Anyone voting for any of these fools in the next election deserves what they get..
It was just to satisfy the Democratic base.
What did Obama & the obstructionist Senate say?
Harry Reid: "Over, Done, Dead"
White House: "Duck, Dodge and Dismantle."
Take the people who provide the revenue down first - then the government will crash instead of slide into oblivion...
OK, it seems to me that a lower rating that suggests even a slightly higher risk will require a higher return to match the increased risk. I am no expert but it seems to me that a bond worth less results in a higher return.
Let me ask you and all others reading this a question.
Is S&P too big to be held liable? No one cares that it appears there is proof that S&P was one of the key enablers of the financial meltdown that led to this mess?
No one cares that S&P could well be the Arthur Andersen of the bond ratings industry?
Personally their holier-than-thou attitude is wholly annoying!

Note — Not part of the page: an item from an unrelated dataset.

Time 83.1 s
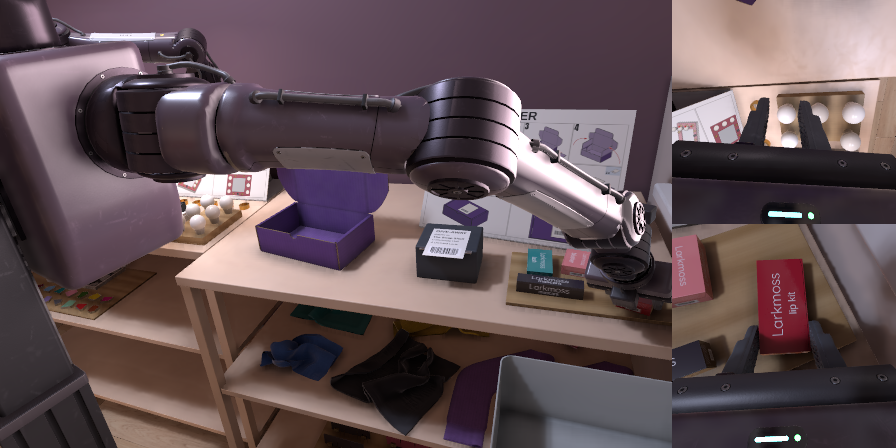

Obama wanted to bring this fight over wealth transfer to an international crisis and that is why he threatened to default on the US debt if he did not get his tax increases.
The limo liberal bankster community agree with Obama and are using the political show down to prop up his demand for heavy taxation. They wanted socialized medicine, too, so corporations would not be saddled with this employee benefit. They want heavy income taxes on the middle class to pay for it and the debt.

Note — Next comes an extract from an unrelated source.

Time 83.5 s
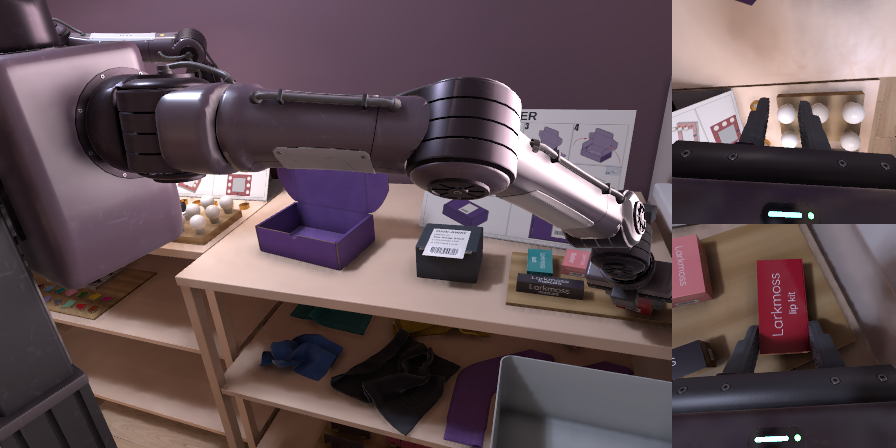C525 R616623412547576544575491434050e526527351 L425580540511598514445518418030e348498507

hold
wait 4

I think this is an internationalist political battle against the people of the US because we continue to defeat their efforts. For example, we rejected their global warming scam and their self-serving solution - UN taxation (carbon trading) and their new carbon commodies “market.” We won’t buckle under the international court. We bristle at them using our military as they choose. We won’t accept open borders and shira. We created a political backslash when they dipped into the Treasury and Fed for their own profit.
This is economic punishment against Americans for disobeying their internationalist superiors and being uppity Americans. If you don’t want your economy to crash, do what we say politically.

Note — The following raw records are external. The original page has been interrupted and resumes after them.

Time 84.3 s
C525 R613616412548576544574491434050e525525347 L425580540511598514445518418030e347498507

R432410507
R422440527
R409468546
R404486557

I think you have some excellent points. Even without an all-powerful cabal there are enough one-world advocates who will use their “bankster community,” international and U.S. government influence to, as the 1960s radicals (spoiled brats) used to say, “Bring it all down, man.”
I know they mean "revenues" as a synonym for raising taxes. But, given the long historical evidence that revenues change as a result of the status of the economy, and not as a result of tax rate changes--wouldn't "raise revenues" properly mean "improve the economy"?
No doubt the “sixties” radicals are in power now - in government, nonprofits and business and globally. What unites them is a Marxist utopian belief structure and a sense of superiority that always accompanies megalomaniacs. We have been watching them operate and resisting them for a long time. They arrived.
Not really, the two don't have a correlation like that. A bond that is worth less is simply worth less and will take a harder sell to get someone to buy it. People will gamble one high risk stocks for a chance at a higher return but there's no guarantee, the return may be lower or negative.
I don't see a plot from great banking bogeymen, but a serious symptom of failed socialist policies here and abroad.
So Standard and Poor’s is now in the business of legislating the USA? I think not.
I think nothing would have averted the downgrade... the “crisis” was in the works by those who planned it.
I believe you are correct. Unfortunately there are many who believe revenue equals taxes alone.